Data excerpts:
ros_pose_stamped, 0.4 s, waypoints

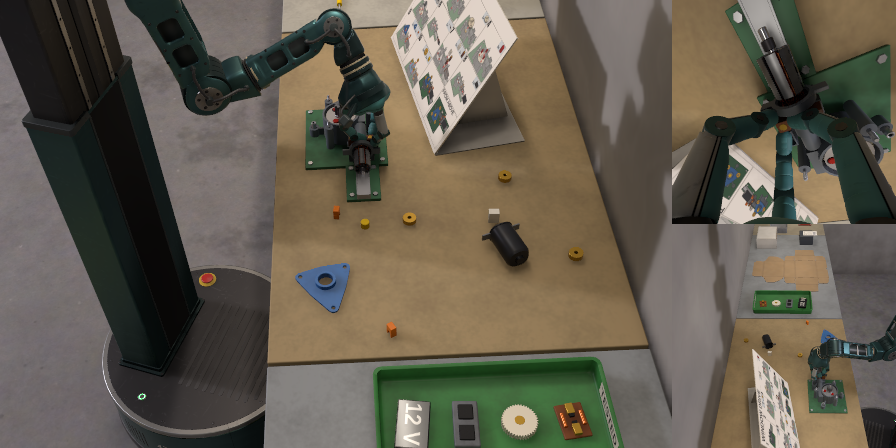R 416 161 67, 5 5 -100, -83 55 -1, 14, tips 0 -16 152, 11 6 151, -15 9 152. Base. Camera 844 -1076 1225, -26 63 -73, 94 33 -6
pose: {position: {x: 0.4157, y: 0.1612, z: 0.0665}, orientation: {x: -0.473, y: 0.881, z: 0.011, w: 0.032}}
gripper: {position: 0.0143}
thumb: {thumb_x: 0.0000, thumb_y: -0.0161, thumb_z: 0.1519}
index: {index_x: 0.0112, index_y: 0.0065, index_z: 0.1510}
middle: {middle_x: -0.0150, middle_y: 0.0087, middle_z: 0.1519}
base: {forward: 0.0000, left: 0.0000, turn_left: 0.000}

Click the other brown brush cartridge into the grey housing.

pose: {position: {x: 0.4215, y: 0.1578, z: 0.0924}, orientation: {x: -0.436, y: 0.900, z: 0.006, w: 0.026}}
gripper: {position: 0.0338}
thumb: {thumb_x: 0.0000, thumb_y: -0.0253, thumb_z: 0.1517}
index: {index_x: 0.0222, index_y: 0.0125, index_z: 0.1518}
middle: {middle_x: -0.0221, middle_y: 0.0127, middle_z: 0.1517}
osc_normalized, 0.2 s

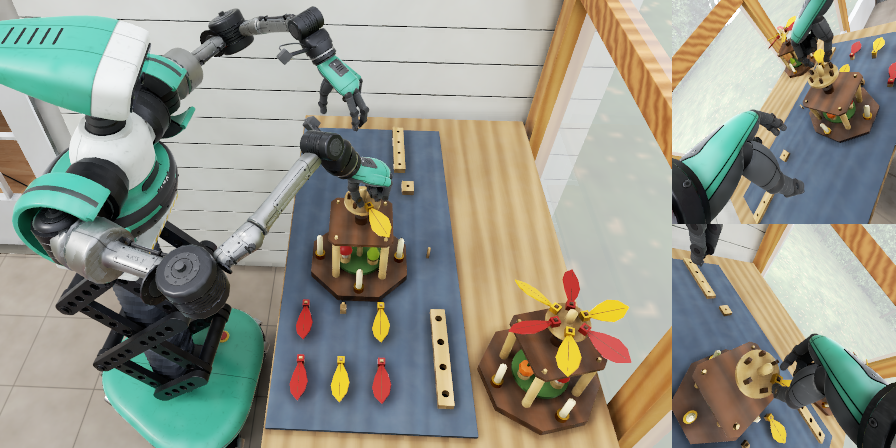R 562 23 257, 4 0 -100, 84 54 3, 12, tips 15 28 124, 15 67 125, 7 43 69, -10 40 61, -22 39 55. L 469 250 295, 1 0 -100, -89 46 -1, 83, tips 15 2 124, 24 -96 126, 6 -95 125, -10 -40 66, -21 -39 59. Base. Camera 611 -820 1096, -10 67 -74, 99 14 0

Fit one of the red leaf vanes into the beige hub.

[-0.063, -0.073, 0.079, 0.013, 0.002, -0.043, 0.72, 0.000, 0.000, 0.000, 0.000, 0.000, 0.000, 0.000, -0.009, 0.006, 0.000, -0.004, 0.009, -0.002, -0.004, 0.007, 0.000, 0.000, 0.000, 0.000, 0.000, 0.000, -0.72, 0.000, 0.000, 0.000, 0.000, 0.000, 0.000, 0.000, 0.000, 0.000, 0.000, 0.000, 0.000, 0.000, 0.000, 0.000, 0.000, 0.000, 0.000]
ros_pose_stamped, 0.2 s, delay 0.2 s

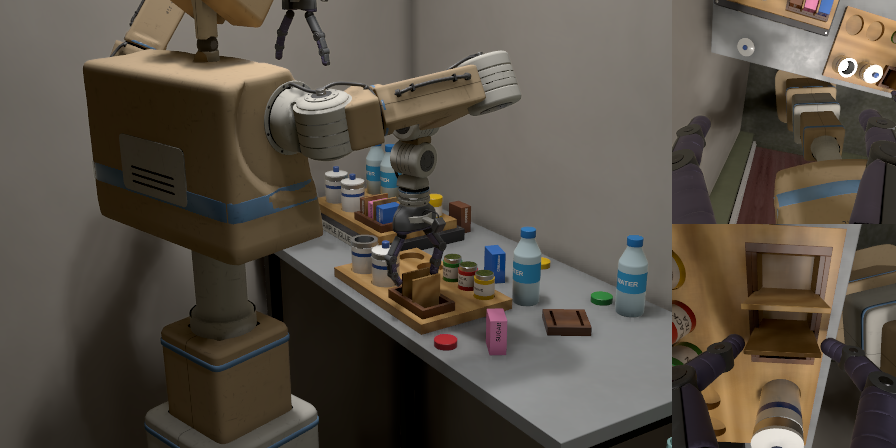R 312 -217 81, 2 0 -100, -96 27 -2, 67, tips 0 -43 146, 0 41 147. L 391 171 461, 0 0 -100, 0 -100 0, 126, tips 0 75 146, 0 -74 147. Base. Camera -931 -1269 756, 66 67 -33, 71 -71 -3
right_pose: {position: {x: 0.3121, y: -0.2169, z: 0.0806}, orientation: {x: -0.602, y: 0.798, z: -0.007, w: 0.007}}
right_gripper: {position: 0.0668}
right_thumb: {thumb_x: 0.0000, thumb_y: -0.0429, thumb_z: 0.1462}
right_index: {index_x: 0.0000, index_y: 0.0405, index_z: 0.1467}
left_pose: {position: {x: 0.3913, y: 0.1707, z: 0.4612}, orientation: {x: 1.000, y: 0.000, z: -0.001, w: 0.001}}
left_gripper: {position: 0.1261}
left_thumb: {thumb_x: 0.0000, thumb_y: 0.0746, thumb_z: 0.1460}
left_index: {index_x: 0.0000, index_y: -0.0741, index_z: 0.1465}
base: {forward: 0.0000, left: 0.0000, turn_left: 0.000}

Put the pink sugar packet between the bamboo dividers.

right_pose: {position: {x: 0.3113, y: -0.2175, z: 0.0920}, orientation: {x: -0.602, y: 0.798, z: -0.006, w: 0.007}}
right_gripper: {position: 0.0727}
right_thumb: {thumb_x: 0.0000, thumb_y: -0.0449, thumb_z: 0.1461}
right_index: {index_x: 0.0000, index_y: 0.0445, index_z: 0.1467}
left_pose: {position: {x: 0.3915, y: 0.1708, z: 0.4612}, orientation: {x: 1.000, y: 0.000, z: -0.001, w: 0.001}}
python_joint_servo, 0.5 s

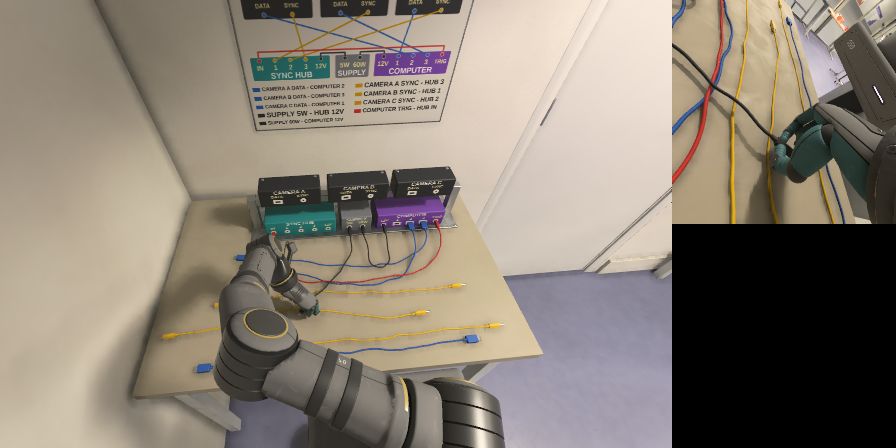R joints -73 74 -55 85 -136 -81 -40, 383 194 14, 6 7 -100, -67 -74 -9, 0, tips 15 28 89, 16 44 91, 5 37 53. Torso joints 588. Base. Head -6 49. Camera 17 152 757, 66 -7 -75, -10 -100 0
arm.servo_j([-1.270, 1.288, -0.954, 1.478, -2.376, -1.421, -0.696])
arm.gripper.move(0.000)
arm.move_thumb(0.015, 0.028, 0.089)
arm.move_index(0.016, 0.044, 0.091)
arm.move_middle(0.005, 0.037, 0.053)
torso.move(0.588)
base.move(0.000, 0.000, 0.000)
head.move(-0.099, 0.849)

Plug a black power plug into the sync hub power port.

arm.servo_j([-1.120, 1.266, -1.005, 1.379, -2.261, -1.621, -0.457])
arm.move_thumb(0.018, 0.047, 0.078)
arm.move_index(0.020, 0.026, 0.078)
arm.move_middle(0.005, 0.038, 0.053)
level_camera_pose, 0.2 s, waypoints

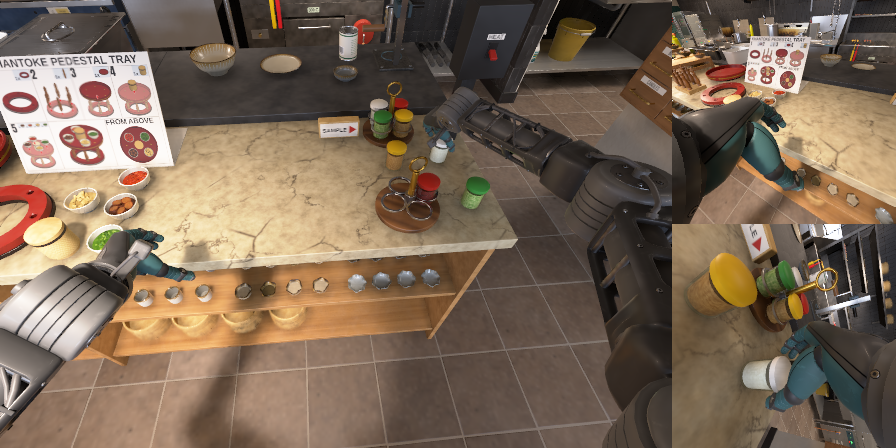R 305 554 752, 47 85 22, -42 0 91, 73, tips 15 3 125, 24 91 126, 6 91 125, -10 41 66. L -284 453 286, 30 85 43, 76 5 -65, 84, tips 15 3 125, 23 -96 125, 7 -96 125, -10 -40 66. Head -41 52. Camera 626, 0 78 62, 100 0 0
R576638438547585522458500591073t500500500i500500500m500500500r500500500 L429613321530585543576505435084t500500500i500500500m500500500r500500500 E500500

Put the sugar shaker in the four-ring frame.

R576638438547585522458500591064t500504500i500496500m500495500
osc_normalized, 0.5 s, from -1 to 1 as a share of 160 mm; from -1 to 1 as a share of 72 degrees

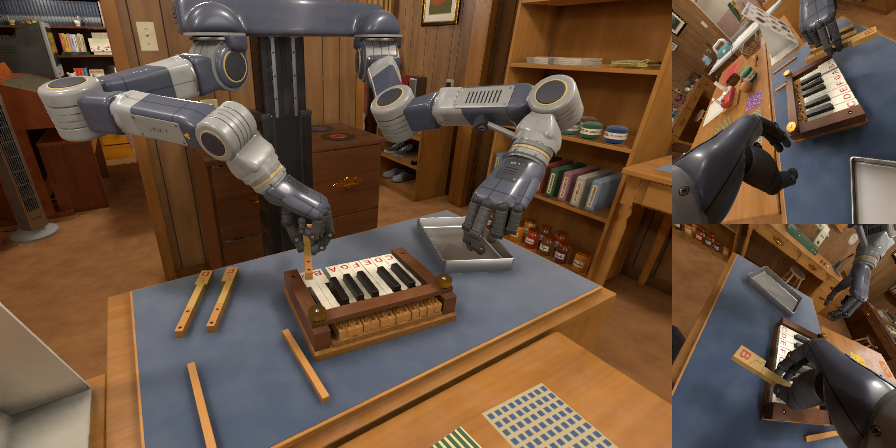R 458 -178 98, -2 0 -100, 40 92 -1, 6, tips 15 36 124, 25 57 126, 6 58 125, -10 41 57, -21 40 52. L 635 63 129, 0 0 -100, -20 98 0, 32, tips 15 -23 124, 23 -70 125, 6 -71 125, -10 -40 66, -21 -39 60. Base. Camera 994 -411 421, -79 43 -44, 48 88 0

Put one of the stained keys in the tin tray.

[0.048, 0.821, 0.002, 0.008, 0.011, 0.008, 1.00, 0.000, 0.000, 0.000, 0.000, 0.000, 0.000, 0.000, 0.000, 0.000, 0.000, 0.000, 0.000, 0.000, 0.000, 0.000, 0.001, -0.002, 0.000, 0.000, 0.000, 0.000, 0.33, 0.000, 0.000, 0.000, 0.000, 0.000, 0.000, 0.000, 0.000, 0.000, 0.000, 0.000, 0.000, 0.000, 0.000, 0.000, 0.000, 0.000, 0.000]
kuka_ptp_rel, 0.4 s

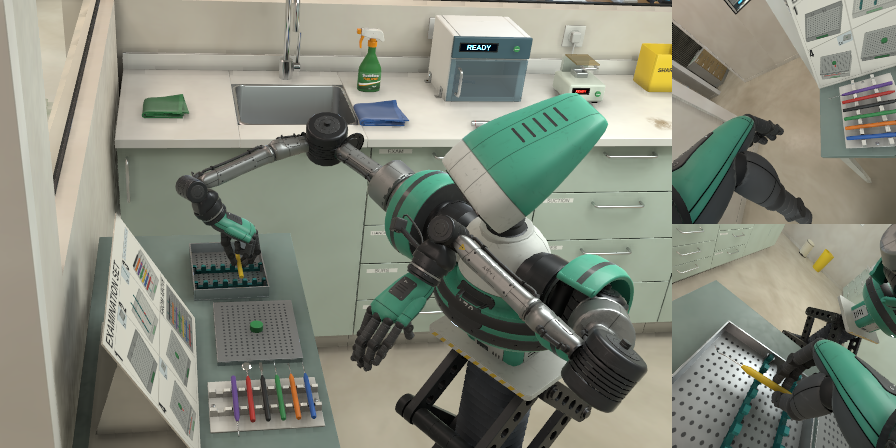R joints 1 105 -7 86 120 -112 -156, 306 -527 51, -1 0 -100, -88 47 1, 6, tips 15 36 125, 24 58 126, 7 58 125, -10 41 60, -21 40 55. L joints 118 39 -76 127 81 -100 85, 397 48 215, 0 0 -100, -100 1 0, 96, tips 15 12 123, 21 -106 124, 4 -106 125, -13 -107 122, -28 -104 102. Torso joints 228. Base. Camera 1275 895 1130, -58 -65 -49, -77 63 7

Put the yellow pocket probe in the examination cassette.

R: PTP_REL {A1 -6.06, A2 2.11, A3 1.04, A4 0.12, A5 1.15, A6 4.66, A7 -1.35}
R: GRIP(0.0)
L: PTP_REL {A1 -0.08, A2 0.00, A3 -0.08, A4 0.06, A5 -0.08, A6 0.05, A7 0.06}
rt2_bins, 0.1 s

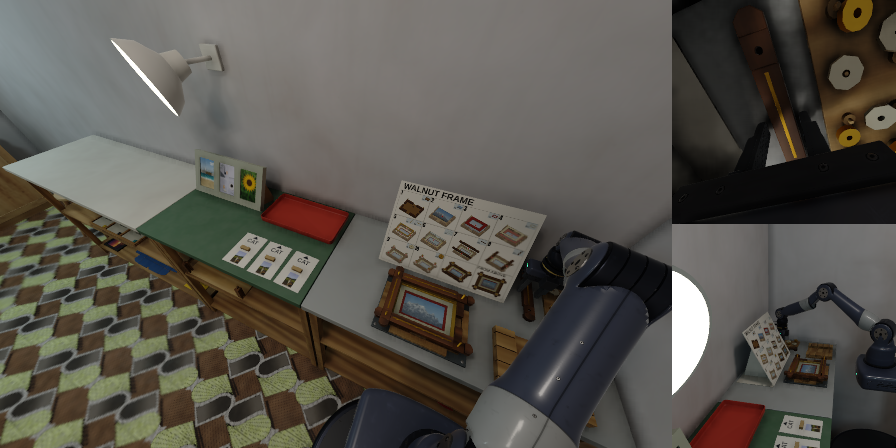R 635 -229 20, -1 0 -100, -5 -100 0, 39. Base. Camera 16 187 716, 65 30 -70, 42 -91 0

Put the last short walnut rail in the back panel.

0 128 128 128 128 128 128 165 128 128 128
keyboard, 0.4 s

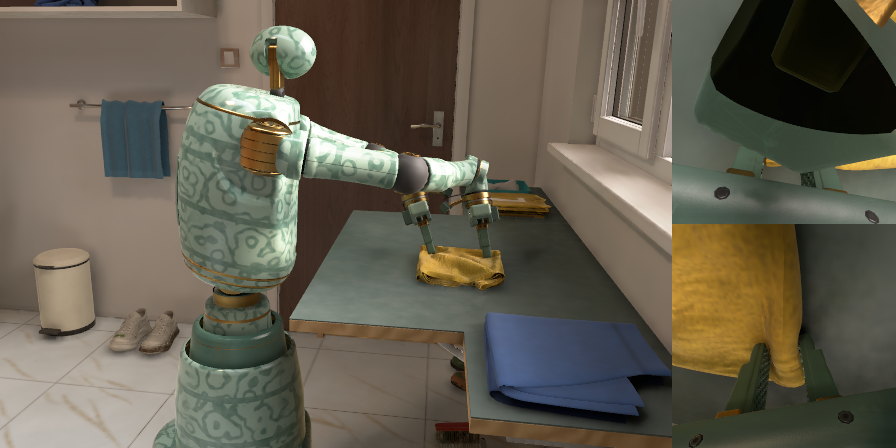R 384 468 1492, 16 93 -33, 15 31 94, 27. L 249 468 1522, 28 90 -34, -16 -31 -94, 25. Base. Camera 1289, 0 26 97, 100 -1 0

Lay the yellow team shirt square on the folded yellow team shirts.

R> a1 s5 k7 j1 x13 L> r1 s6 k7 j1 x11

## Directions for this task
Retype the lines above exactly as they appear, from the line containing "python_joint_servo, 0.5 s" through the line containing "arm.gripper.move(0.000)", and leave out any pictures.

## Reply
python_joint_servo, 0.5 s

R joints -73 74 -55 85 -136 -81 -40, 383 194 14, 6 7 -100, -67 -74 -9, 0, tips 15 28 89, 16 44 91, 5 37 53. Torso joints 588. Base. Head -6 49. Camera 17 152 757, 66 -7 -75, -10 -100 0
arm.servo_j([-1.270, 1.288, -0.954, 1.478, -2.376, -1.421, -0.696])
arm.gripper.move(0.000)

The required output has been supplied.